Thursday, 23 June 2016

Ancestry adds Niagara Falls honeymoon records

Here's a fun new collection on Ancestry - did your ancestors go to Niagara Falls in Ontario, Canada, on their honeymoon?! Here's the blurb:

Niagara Falls, Ontario, Canada, Honeymoon and Visitor Registers, 1949-2011
http://search.ancestry.co.uk/search/db.aspx?dbid=60714

Niagara Falls, formed by the forces of nature more than 12,000 years ago, was discovered by French explorer Father Louis Hennepin in 1678. Tourism to the falls began in the early 1800s. Initially, visitors traveled to the falls by boat. As railroads expanded across North America in the 1800s, eventually the Niagara Railway Suspension Bridge was built in 1855, but boats remained the main route for tourists to visit the falls until their use was gradually superseded in the early 1900s by automobiles, buses, and trains.

Niagara Falls received its reputation as the “Honeymoon Capital of the World” in 1801, when Theodosia Burr Alston (daughter of the 3rd Vice President of the United States, Aaron Burr) chose to honeymoon at the falls. Napoleon Bonaparte’s brother, Jerome Bonaparte, did the same in 1804, starting a popular tradition that continues to this day. Today, approximately 50,000 newly-wed couples visit Niagara Falls each year. Many choose to sign their names in register books that are kept by the Niagara Falls Tourism Office, which have been digitized and indexed for this collection.


The source for the collection is given as Niagara Falls Honeymoon Registries.

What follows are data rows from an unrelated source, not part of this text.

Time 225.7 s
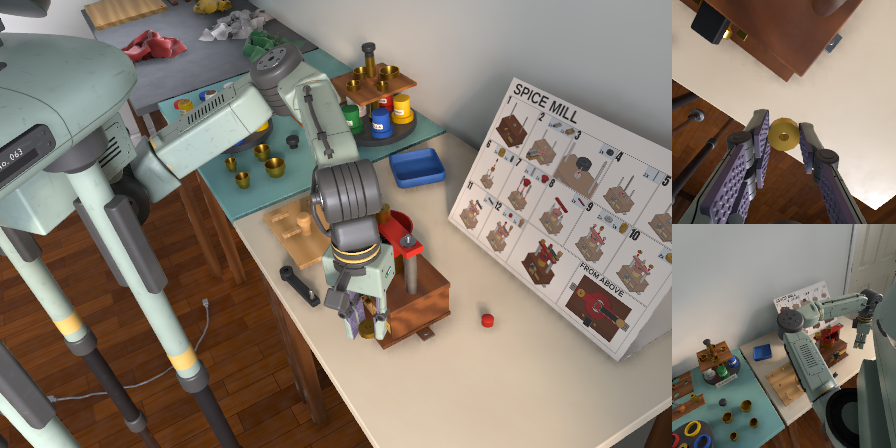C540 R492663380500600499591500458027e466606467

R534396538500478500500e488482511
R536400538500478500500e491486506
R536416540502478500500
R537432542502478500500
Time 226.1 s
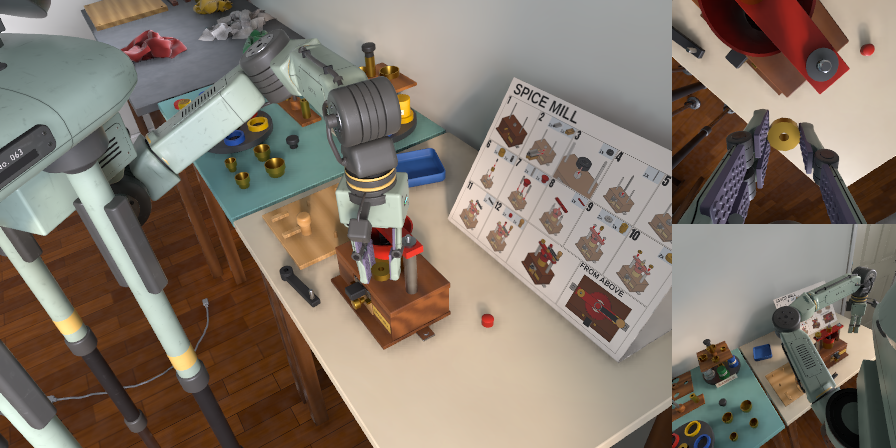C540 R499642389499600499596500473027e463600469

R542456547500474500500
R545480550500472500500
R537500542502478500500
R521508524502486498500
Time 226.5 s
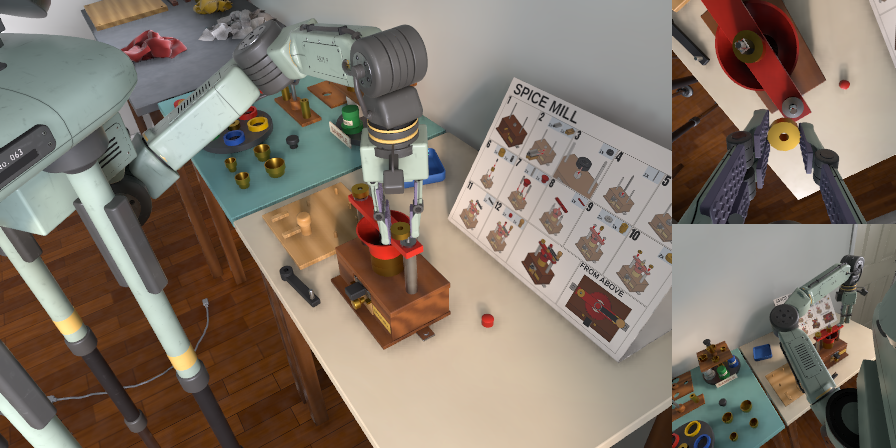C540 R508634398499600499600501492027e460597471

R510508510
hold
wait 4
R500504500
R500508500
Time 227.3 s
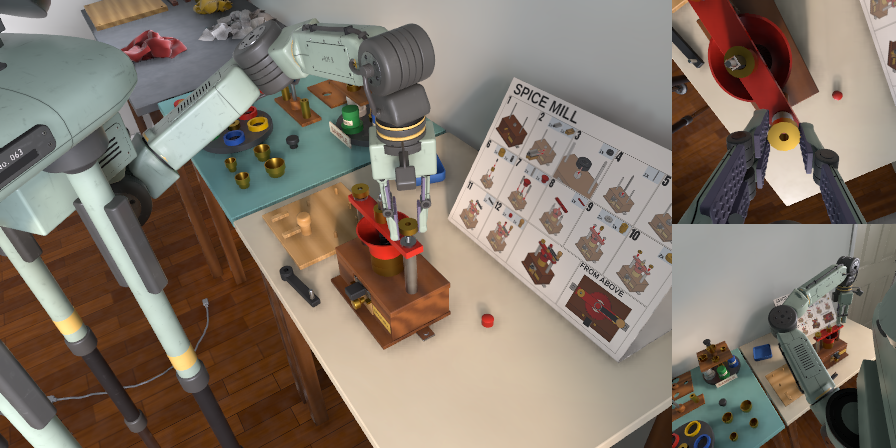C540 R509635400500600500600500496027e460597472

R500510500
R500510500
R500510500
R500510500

Niagara Falls Tourism Office, Niagara Falls, Ontario, Canada, with the records indexed as part of the World Archives Project.

Chris

For details on my genealogy guide books, including A Decade of Irish Centenaries: Researching Ireland 1912-1923Discover Scottish Church Records (2nd edition), Discover Irish Land Records and Down and Out in Scotland: Researching Ancestral Crisis, please visit http://britishgenes.blogspot.co.uk/p/my-books.html.

1 comment:

  1. Thanks for posting this. I actually found my own record in this collection. The year of our marriage was off by one. I'm blaming the ex. Just goes to show though, how errors creep into the records.